Genethon Celebrates Rare Disease Day by Highlighting New Technologies to Advance Gene Therapies and Bring Hope to Millions of Patients Worldwide

PARIS, FRANCE (February 27, 2025) – Genethon, a pioneering gene therapy research organization created by the AFM-Telethon, marks Rare Disease Day February 28, 2025, by highlighting recent technological breakthroughs signaling a next generation of safer, more effective and lower cost gene therapies to expand applications of these life-saving medicines and make them more accessible for patients across the globe.

Gene therapy has demonstrated its effectiveness and full potential in treating rare diseases, sometimes being the only therapeutic option for highly complex genetic disorders. Genethon is working to enhance its efficacy through breakthrough technologies aimed at improving vector efficiency, treating more patients by bypassing the natural immunity (40% of patients are naturally immune to certain vectors) and reducing production costs.

“These scientific advances underline the potential of our R&D and technology developments for designing, developing and producing innovative and potent gene therapy treatments, and place our science at the forefront of innovation for millions of patients,” said Frederic Revah, Ph.D., Genethon CEO.

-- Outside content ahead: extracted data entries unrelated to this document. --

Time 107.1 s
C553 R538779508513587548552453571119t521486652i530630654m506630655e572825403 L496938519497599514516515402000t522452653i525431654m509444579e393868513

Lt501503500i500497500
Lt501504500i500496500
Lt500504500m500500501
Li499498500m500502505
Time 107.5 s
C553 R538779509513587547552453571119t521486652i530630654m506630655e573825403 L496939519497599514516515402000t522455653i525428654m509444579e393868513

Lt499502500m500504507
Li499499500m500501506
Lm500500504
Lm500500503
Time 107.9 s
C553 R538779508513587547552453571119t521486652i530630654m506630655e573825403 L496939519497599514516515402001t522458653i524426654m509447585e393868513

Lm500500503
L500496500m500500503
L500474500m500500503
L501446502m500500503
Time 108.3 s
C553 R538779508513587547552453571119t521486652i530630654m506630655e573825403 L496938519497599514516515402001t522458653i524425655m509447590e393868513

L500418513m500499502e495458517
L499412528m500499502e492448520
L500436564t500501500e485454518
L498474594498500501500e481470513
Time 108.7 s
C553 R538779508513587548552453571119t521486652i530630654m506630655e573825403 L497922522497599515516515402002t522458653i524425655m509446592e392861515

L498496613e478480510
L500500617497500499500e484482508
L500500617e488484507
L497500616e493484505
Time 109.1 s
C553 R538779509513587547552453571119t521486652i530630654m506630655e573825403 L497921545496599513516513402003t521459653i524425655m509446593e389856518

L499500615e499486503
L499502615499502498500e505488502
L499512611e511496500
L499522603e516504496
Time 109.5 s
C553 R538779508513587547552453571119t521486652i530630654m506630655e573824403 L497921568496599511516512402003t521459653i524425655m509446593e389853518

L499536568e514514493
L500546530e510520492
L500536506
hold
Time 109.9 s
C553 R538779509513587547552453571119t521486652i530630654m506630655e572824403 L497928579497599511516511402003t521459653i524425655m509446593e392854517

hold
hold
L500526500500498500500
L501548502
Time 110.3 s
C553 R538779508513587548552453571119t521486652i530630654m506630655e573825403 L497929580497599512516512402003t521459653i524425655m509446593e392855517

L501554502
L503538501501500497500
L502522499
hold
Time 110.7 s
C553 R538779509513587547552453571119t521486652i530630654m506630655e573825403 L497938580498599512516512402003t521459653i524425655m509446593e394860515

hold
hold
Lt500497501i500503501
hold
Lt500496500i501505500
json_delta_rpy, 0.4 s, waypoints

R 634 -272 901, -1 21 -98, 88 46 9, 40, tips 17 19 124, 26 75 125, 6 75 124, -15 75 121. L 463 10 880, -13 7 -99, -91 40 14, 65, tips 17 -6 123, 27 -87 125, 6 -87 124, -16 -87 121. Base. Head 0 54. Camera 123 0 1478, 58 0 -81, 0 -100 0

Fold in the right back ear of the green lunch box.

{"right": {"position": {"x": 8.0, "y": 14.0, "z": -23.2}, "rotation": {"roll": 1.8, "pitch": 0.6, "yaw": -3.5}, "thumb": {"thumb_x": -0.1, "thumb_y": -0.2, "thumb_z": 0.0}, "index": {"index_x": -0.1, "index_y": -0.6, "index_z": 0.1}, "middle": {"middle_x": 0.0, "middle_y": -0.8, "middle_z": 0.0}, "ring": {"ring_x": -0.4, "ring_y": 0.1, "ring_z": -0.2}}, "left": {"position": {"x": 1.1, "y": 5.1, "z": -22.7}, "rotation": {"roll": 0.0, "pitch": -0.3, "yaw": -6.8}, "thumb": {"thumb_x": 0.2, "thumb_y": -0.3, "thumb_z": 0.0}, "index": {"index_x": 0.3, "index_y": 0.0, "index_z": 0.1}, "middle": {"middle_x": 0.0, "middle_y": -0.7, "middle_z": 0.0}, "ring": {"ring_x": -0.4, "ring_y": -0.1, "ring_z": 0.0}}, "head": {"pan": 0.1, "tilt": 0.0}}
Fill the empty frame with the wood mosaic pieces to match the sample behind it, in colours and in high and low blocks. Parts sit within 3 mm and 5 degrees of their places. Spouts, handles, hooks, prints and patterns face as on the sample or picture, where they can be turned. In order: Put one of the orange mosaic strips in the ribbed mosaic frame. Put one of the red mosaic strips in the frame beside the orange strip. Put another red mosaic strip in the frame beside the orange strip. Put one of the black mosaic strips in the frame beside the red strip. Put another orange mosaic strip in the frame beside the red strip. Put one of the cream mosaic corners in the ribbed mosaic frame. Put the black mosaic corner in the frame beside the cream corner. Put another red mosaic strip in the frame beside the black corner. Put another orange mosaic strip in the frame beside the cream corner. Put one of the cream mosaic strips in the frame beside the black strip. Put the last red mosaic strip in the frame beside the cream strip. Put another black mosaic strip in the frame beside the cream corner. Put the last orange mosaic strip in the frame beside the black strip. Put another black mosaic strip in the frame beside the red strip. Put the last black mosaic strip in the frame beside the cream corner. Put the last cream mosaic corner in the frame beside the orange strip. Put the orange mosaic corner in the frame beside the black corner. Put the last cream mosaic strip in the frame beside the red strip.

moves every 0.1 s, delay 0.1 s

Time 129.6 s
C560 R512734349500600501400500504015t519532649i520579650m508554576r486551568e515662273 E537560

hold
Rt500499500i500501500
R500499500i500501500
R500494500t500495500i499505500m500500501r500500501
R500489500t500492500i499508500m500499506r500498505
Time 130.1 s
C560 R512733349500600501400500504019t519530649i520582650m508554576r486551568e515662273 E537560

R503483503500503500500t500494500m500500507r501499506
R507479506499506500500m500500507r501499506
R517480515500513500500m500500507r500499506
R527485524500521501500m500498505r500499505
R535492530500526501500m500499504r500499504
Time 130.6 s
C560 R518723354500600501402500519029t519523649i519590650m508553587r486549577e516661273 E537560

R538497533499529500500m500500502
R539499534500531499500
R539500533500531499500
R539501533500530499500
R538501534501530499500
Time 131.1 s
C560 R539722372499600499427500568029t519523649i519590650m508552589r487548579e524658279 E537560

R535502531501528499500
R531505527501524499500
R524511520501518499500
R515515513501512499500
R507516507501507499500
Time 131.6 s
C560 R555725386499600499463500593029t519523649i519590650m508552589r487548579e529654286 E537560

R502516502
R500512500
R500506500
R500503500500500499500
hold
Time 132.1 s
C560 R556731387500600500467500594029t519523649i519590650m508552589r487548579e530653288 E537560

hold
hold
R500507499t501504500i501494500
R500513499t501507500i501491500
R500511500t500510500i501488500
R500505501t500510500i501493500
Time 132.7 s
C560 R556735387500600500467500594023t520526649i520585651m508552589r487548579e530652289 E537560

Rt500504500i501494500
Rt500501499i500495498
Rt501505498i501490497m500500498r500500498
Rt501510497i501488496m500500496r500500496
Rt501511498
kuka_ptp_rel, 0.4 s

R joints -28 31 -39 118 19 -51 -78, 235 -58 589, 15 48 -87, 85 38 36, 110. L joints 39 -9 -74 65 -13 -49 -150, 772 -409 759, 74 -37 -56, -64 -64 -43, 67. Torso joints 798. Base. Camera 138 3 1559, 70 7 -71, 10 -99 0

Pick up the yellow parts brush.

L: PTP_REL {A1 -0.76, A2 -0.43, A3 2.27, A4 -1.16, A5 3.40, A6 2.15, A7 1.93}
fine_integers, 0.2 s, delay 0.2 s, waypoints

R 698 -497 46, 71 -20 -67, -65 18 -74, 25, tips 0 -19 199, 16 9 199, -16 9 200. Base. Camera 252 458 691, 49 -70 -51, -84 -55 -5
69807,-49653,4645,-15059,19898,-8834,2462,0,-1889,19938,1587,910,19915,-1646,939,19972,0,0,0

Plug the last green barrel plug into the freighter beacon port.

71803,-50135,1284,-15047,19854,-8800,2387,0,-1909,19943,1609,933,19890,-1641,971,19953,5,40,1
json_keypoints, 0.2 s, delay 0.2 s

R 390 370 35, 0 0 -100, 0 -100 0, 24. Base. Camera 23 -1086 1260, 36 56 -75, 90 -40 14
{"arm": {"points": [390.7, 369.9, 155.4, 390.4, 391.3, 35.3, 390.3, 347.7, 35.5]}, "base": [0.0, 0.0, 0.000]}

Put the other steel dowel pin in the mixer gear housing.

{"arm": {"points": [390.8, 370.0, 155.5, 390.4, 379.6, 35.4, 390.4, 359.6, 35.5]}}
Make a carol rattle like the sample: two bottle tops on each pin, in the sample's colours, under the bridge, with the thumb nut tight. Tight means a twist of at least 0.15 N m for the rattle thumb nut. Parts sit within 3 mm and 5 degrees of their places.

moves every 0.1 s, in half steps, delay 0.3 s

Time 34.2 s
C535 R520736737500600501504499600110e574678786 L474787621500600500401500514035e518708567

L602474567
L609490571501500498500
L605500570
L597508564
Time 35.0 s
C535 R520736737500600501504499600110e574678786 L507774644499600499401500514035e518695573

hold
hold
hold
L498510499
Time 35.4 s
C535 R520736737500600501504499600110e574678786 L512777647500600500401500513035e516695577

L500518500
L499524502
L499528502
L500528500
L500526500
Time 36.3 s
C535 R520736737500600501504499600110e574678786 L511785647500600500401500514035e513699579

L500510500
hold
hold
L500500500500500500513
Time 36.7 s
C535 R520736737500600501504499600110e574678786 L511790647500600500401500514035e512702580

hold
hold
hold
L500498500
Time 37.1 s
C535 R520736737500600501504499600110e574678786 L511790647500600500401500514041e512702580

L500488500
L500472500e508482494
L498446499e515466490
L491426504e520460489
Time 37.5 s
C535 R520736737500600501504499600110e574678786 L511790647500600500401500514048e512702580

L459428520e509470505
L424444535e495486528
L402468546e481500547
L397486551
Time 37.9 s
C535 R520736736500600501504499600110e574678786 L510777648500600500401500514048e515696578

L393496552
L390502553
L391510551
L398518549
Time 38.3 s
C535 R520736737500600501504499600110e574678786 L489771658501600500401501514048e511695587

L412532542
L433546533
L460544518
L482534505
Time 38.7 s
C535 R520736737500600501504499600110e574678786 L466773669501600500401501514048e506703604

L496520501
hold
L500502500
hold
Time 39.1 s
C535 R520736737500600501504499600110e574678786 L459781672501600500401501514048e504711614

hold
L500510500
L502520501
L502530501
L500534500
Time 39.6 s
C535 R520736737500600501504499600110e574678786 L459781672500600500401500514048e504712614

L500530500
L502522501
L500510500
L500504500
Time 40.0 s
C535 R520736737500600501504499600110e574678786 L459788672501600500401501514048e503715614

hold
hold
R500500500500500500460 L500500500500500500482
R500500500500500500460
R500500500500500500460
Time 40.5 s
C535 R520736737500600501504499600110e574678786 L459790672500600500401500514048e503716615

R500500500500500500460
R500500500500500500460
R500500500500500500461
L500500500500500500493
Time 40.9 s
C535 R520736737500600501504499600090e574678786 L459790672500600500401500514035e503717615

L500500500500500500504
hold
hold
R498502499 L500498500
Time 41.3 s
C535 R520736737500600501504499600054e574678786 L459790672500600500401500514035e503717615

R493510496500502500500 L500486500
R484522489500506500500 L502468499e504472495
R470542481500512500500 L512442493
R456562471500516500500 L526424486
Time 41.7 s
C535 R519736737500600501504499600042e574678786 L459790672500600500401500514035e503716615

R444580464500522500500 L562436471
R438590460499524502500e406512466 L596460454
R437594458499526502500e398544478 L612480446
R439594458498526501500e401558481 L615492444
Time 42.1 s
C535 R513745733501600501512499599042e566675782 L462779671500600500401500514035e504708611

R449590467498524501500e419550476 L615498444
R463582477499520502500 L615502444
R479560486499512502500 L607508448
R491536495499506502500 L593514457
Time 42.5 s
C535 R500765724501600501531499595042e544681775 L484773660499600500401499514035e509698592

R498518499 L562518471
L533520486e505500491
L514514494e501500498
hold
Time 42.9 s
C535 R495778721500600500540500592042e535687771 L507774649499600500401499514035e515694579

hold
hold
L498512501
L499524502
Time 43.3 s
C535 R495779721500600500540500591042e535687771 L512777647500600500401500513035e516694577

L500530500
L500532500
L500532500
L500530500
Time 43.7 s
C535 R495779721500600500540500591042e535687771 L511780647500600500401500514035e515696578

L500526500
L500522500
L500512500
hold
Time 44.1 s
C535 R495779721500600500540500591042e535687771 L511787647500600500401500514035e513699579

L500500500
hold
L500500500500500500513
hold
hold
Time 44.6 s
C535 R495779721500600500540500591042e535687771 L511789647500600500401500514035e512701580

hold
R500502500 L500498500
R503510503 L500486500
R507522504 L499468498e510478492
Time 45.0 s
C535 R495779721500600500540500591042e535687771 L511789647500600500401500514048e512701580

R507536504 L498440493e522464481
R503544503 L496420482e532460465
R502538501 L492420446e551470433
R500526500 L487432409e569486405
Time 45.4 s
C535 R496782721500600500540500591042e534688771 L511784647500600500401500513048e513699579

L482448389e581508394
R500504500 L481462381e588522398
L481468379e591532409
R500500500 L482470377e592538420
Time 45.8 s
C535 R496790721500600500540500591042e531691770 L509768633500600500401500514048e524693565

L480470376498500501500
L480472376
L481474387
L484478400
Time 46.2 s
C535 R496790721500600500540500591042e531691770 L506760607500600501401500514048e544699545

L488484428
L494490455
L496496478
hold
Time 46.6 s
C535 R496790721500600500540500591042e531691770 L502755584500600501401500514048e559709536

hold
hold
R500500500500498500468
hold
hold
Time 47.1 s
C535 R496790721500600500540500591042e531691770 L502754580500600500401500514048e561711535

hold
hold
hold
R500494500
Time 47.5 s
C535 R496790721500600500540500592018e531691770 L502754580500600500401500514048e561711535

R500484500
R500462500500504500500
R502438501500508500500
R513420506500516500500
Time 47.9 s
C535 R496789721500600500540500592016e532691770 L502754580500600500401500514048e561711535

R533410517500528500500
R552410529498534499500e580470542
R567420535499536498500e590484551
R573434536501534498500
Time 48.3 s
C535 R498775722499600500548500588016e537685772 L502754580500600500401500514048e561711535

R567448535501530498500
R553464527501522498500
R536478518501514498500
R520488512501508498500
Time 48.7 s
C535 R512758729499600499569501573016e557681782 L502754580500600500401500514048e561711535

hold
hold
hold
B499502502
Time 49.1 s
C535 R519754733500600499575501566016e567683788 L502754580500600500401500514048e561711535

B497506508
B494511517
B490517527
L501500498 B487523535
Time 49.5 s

More efficient vectors through artificial intelligence

Among the scientific advances in design and production of Adeno-Associated Virus-based vectors (AAV) is the application of artificial intelligence to create a next generation of AAV capsids specifically targeting skeletal muscle for more efficient, safer and more effective treatment of neuromuscular diseases. Some of these diseases require large doses of natural AAVs, many of which do not reach their target cells and can cause adverse effects. Read more.

A combination of vectors for maximum effectiveness

The development of a dual AAV vector for gene therapy is another breakthrough. It increases the packing capacity for delivering normal copies of mutated genes whose coding sequence is greater in length than 4.5 kilobase pairs, the maximum capacity of one AAV. Delivering a longer copy close to the normal gene increases the potential of therapeutic benefit for many diseases, such as Duchene muscular dystrophy, certain limb-girdle muscular dystrophies, Pompe disease as well as non-muscle-related diseases such as retinopathies. Read more.

Plant technology to reduce production costs

A third scientific advance aims to tackle the thorny issue of the current high production cost for gene therapies which leads to high prices for patients. Genethon is collaborating with Samabriva in applying its plant-based technology to produce AAV vectors to significantly reduce bioproduction costs and help decrease the price of gene therapy treatments. Read more.

“In its 30-year history as an organization founded by patients for patients, Genethon has led the medical scientific field in pioneering gene therapy for rare diseases, and continues to innovate to develop novel-generation gene therapies,” observed Dr. Revah. Genethon remains more committed than ever to the development of these innovative drugs for the benefit of patients.

Thousands of patients around the world already are benefitting from Genethon’s research, including the first gene therapy approved for spinal muscular atrophy. Thirteen other products are in clinical trials for diseases of the liver, blood, immune system, muscles and eyes.

Genethon also recently presented positive results from the Phase 1/2 dose escalation part of an international multicenter all-in-one Phase 1/2/3 trial evaluating its gene therapy, GNT-0004, for Duchenne muscular dystrophy (DMD). Based on positive safety and efficacy data Genethon expects to launch pivotal trials in Europe this year and the US.